En termes de revenu, une étude basée sur 662 éditeurs web et bloggeurs a montré que le retour sur investissement (ROI) est de 9.6 contre 1. Donc pour 1000da investis, 9600da de gagnés. L'explication d'un tel succès est entre autres dûà la traçabilité de l'immense quantité de données stockables sur Internet, ce qui fait qu'une compagne d'influence reste rentable pendant des années, sans ou avec très peu de réinvestissement.
En ce qui concerne la rémunération des influenceurs, sachez que l'argent n'est pas leur principal facteur de motivation : l'augmentation de leur portée, l'amélioration de la qualité de leur contenu et l'affinage de leur image sont bien plus importants pour eux.

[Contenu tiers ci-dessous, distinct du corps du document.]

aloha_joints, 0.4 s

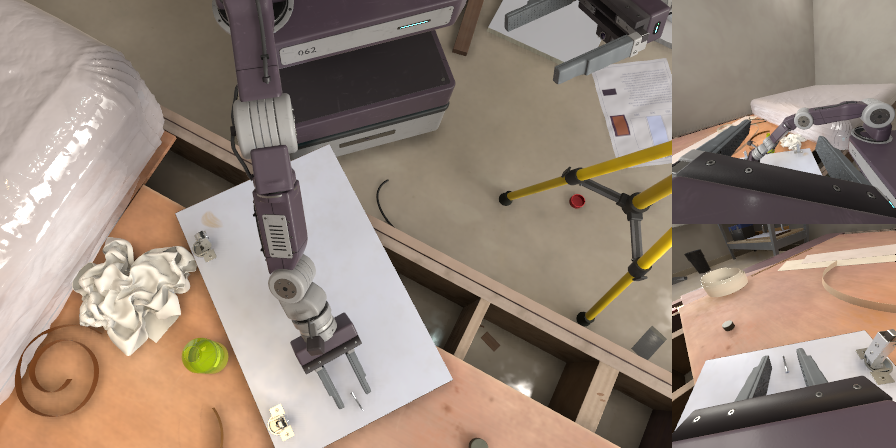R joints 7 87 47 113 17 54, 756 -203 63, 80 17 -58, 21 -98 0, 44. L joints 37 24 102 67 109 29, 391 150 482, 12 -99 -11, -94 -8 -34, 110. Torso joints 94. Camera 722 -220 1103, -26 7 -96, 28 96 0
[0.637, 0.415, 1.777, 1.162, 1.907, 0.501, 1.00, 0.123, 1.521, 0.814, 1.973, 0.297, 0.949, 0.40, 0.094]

Enfin, pour illustrer toutes ces pratiques en Algérie, pas de meilleur exemple que la compagne ENP de Djezzy réalisée en début 2017. Une Equipe Nationale du Podcast coachée par DZjoker et composée de 8 podcasteurs connus en Algérie tels que Mourad Oudia, REDX ou encore Miss Cha ont tourné une série de 9 capsules vidéo humoristiques mises en ligne sur YouTube. Un format très similaire aux podcasts habituels tels qu'on les connait, avec une écriture et une réalisation soignées. Djezzy a voulu miser sur la relation très affective des algériens avec le football et particulièrement l'équipe nationale, produisant du contenu ludique et divertissant, et le résultats fut au rendez-vous : plus de 10 millions de visionnements sur l'ensemble des vidéos avec une moyenne de 35 000 likes par « podcast ». Pour reprendre la phrase de Fishburne, ce marketing qui ne ressemble pas au marketing a très certainement contribué au come-back de Djezzy.